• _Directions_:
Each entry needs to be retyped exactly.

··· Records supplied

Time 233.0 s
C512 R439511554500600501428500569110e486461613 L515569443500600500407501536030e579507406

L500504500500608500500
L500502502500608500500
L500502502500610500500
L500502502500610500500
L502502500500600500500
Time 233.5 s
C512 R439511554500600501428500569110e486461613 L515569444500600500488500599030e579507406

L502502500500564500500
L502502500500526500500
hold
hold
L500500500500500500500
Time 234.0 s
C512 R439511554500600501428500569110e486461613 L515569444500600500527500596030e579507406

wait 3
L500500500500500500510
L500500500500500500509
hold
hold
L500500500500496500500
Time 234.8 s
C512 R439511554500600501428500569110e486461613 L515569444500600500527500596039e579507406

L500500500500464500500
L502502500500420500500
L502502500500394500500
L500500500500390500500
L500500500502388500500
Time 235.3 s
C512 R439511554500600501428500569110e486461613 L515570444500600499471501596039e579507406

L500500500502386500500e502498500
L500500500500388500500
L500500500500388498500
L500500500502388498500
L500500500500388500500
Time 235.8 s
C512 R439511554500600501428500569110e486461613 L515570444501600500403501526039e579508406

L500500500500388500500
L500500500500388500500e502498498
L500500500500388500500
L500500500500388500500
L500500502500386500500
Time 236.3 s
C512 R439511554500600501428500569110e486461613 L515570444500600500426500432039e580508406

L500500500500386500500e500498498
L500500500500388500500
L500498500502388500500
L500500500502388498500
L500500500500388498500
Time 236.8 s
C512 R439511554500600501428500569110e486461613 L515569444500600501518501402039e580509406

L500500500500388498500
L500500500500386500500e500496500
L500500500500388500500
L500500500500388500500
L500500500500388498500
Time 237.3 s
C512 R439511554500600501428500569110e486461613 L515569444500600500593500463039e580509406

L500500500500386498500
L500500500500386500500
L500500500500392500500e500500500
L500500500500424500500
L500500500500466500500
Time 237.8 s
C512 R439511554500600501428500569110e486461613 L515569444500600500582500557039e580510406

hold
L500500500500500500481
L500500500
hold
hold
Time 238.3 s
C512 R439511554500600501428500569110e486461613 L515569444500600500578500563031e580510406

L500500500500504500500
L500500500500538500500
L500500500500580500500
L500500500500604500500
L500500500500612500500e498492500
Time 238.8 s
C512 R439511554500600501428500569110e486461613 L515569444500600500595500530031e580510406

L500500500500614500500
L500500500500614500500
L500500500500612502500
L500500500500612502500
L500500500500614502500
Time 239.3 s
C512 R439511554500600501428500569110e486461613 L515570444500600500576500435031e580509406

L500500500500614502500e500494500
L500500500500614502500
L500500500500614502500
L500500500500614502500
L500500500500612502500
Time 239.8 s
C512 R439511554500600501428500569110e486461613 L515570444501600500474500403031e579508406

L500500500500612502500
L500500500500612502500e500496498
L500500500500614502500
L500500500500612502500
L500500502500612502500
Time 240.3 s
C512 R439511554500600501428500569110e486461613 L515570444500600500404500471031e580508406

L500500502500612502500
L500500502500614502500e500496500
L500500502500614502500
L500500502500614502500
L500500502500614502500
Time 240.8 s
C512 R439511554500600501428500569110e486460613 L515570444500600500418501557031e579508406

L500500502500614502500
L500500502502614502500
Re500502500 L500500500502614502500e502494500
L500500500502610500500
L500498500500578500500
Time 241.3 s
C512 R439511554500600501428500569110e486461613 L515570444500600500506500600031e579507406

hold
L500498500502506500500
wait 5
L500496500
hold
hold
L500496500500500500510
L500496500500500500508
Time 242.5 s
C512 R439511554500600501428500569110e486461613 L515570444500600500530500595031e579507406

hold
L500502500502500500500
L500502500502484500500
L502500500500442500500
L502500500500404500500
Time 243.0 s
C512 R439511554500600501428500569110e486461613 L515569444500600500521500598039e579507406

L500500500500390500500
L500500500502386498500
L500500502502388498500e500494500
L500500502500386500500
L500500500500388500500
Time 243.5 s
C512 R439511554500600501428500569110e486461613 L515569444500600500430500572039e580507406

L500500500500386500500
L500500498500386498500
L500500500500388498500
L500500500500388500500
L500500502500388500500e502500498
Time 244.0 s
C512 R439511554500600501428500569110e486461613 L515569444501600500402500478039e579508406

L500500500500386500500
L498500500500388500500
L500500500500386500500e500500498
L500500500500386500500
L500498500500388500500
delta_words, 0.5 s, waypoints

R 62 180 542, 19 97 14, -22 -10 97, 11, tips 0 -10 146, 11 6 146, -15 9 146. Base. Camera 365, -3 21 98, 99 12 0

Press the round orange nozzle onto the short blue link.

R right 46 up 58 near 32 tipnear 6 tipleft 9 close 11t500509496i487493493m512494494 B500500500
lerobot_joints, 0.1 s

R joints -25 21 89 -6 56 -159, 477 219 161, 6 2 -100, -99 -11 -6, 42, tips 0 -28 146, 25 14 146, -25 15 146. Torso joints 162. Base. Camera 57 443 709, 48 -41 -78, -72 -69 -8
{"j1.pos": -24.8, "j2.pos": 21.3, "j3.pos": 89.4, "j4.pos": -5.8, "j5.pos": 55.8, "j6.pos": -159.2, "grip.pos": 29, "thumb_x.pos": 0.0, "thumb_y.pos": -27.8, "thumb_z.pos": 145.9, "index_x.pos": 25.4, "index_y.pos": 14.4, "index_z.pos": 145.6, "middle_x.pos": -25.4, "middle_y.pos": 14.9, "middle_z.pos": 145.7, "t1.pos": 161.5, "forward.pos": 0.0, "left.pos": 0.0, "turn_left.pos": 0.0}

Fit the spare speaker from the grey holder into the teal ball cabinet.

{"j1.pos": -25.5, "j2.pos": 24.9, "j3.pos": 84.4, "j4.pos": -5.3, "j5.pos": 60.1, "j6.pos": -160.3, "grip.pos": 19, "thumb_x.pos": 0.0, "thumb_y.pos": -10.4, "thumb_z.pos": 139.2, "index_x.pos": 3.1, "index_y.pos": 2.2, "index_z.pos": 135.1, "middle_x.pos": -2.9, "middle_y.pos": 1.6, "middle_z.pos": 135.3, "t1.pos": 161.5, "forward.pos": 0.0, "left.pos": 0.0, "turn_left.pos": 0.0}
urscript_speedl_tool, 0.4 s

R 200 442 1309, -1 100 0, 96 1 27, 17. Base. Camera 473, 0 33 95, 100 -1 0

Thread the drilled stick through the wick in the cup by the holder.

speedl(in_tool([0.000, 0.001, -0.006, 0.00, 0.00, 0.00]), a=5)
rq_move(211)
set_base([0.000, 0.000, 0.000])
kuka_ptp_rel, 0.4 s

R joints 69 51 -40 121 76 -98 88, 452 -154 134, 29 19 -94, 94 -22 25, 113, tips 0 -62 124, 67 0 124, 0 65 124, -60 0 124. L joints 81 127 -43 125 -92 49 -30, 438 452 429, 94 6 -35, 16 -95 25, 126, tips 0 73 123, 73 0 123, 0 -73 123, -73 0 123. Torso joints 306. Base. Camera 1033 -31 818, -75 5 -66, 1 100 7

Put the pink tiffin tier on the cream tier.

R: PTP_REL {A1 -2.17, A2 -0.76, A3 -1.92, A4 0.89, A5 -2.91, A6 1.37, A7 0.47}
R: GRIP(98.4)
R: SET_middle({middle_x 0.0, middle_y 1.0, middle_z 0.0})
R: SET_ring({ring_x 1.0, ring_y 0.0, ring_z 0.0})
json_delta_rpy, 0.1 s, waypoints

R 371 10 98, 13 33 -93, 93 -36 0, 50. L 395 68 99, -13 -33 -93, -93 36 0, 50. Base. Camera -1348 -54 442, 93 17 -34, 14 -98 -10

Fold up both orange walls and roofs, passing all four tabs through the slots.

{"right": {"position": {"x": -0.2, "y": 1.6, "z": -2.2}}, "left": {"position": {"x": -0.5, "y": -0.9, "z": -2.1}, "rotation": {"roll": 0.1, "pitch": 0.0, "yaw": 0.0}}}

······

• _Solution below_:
Time 233.0 s
C512 R439511554500600501428500569110e486461613 L515569443500600500407501536030e579507406

L500504500500608500500
L500502502500608500500
L500502502500610500500
L500502502500610500500
L502502500500600500500
Time 233.5 s
C512 R439511554500600501428500569110e486461613 L515569444500600500488500599030e579507406

L502502500500564500500
L502502500500526500500
hold
hold
L500500500500500500500
Time 234.0 s
C512 R439511554500600501428500569110e486461613 L515569444500600500527500596030e579507406

wait 3
L500500500500500500510
L500500500500500500509
hold
hold
L500500500500496500500
Time 234.8 s
C512 R439511554500600501428500569110e486461613 L515569444500600500527500596039e579507406

L500500500500464500500
L502502500500420500500
L502502500500394500500
L500500500500390500500
L500500500502388500500
Time 235.3 s
C512 R439511554500600501428500569110e486461613 L515570444500600499471501596039e579507406

L500500500502386500500e502498500
L500500500500388500500
L500500500500388498500
L500500500502388498500
L500500500500388500500
Time 235.8 s
C512 R439511554500600501428500569110e486461613 L515570444501600500403501526039e579508406

L500500500500388500500
L500500500500388500500e502498498
L500500500500388500500
L500500500500388500500
L500500502500386500500
Time 236.3 s
C512 R439511554500600501428500569110e486461613 L515570444500600500426500432039e580508406

L500500500500386500500e500498498
L500500500500388500500
L500498500502388500500
L500500500502388498500
L500500500500388498500
Time 236.8 s
C512 R439511554500600501428500569110e486461613 L515569444500600501518501402039e580509406

L500500500500388498500
L500500500500386500500e500496500
L500500500500388500500
L500500500500388500500
L500500500500388498500
Time 237.3 s
C512 R439511554500600501428500569110e486461613 L515569444500600500593500463039e580509406

L500500500500386498500
L500500500500386500500
L500500500500392500500e500500500
L500500500500424500500
L500500500500466500500
Time 237.8 s
C512 R439511554500600501428500569110e486461613 L515569444500600500582500557039e580510406

hold
L500500500500500500481
L500500500
hold
hold
Time 238.3 s
C512 R439511554500600501428500569110e486461613 L515569444500600500578500563031e580510406

L500500500500504500500
L500500500500538500500
L500500500500580500500
L500500500500604500500
L500500500500612500500e498492500
Time 238.8 s
C512 R439511554500600501428500569110e486461613 L515569444500600500595500530031e580510406

L500500500500614500500
L500500500500614500500
L500500500500612502500
L500500500500612502500
L500500500500614502500
Time 239.3 s
C512 R439511554500600501428500569110e486461613 L515570444500600500576500435031e580509406

L500500500500614502500e500494500
L500500500500614502500
L500500500500614502500
L500500500500614502500
L500500500500612502500
Time 239.8 s
C512 R439511554500600501428500569110e486461613 L515570444501600500474500403031e579508406

L500500500500612502500
L500500500500612502500e500496498
L500500500500614502500
L500500500500612502500
L500500502500612502500
Time 240.3 s
C512 R439511554500600501428500569110e486461613 L515570444500600500404500471031e580508406

L500500502500612502500
L500500502500614502500e500496500
L500500502500614502500
L500500502500614502500
L500500502500614502500
Time 240.8 s
C512 R439511554500600501428500569110e486460613 L515570444500600500418501557031e579508406

L500500502500614502500
L500500502502614502500
Re500502500 L500500500502614502500e502494500
L500500500502610500500
L500498500500578500500
Time 241.3 s
C512 R439511554500600501428500569110e486461613 L515570444500600500506500600031e579507406

hold
L500498500502506500500
wait 5
L500496500
hold
hold
L500496500500500500510
L500496500500500500508
Time 242.5 s
C512 R439511554500600501428500569110e486461613 L515570444500600500530500595031e579507406

hold
L500502500502500500500
L500502500502484500500
L502500500500442500500
L502500500500404500500
Time 243.0 s
C512 R439511554500600501428500569110e486461613 L515569444500600500521500598039e579507406

L500500500500390500500
L500500500502386498500
L500500502502388498500e500494500
L500500502500386500500
L500500500500388500500
Time 243.5 s
C512 R439511554500600501428500569110e486461613 L515569444500600500430500572039e580507406

L500500500500386500500
L500500498500386498500
L500500500500388498500
L500500500500388500500
L500500502500388500500e502500498
Time 244.0 s
C512 R439511554500600501428500569110e486461613 L515569444501600500402500478039e579508406

L500500500500386500500
L498500500500388500500
L500500500500386500500e500500498
L500500500500386500500
L500498500500388500500
delta_words, 0.5 s, waypoints

R 62 180 542, 19 97 14, -22 -10 97, 11, tips 0 -10 146, 11 6 146, -15 9 146. Base. Camera 365, -3 21 98, 99 12 0

Press the round orange nozzle onto the short blue link.

R right 46 up 58 near 32 tipnear 6 tipleft 9 close 11t500509496i487493493m512494494 B500500500
lerobot_joints, 0.1 s

R joints -25 21 89 -6 56 -159, 477 219 161, 6 2 -100, -99 -11 -6, 42, tips 0 -28 146, 25 14 146, -25 15 146. Torso joints 162. Base. Camera 57 443 709, 48 -41 -78, -72 -69 -8
{"j1.pos": -24.8, "j2.pos": 21.3, "j3.pos": 89.4, "j4.pos": -5.8, "j5.pos": 55.8, "j6.pos": -159.2, "grip.pos": 29, "thumb_x.pos": 0.0, "thumb_y.pos": -27.8, "thumb_z.pos": 145.9, "index_x.pos": 25.4, "index_y.pos": 14.4, "index_z.pos": 145.6, "middle_x.pos": -25.4, "middle_y.pos": 14.9, "middle_z.pos": 145.7, "t1.pos": 161.5, "forward.pos": 0.0, "left.pos": 0.0, "turn_left.pos": 0.0}

Fit the spare speaker from the grey holder into the teal ball cabinet.

{"j1.pos": -25.5, "j2.pos": 24.9, "j3.pos": 84.4, "j4.pos": -5.3, "j5.pos": 60.1, "j6.pos": -160.3, "grip.pos": 19, "thumb_x.pos": 0.0, "thumb_y.pos": -10.4, "thumb_z.pos": 139.2, "index_x.pos": 3.1, "index_y.pos": 2.2, "index_z.pos": 135.1, "middle_x.pos": -2.9, "middle_y.pos": 1.6, "middle_z.pos": 135.3, "t1.pos": 161.5, "forward.pos": 0.0, "left.pos": 0.0, "turn_left.pos": 0.0}
urscript_speedl_tool, 0.4 s

R 200 442 1309, -1 100 0, 96 1 27, 17. Base. Camera 473, 0 33 95, 100 -1 0

Thread the drilled stick through the wick in the cup by the holder.

speedl(in_tool([0.000, 0.001, -0.006, 0.00, 0.00, 0.00]), a=5)
rq_move(211)
set_base([0.000, 0.000, 0.000])
kuka_ptp_rel, 0.4 s

R joints 69 51 -40 121 76 -98 88, 452 -154 134, 29 19 -94, 94 -22 25, 113, tips 0 -62 124, 67 0 124, 0 65 124, -60 0 124. L joints 81 127 -43 125 -92 49 -30, 438 452 429, 94 6 -35, 16 -95 25, 126, tips 0 73 123, 73 0 123, 0 -73 123, -73 0 123. Torso joints 306. Base. Camera 1033 -31 818, -75 5 -66, 1 100 7

Put the pink tiffin tier on the cream tier.

R: PTP_REL {A1 -2.17, A2 -0.76, A3 -1.92, A4 0.89, A5 -2.91, A6 1.37, A7 0.47}
R: GRIP(98.4)
R: SET_middle({middle_x 0.0, middle_y 1.0, middle_z 0.0})
R: SET_ring({ring_x 1.0, ring_y 0.0, ring_z 0.0})
json_delta_rpy, 0.1 s, waypoints

R 371 10 98, 13 33 -93, 93 -36 0, 50. L 395 68 99, -13 -33 -93, -93 36 0, 50. Base. Camera -1348 -54 442, 93 17 -34, 14 -98 -10

Fold up both orange walls and roofs, passing all four tabs through the slots.

{"right": {"position": {"x": -0.2, "y": 1.6, "z": -2.2}}, "left": {"position": {"x": -0.5, "y": -0.9, "z": -2.1}, "rotation": {"roll": 0.1, "pitch": 0.0, "yaw": 0.0}}}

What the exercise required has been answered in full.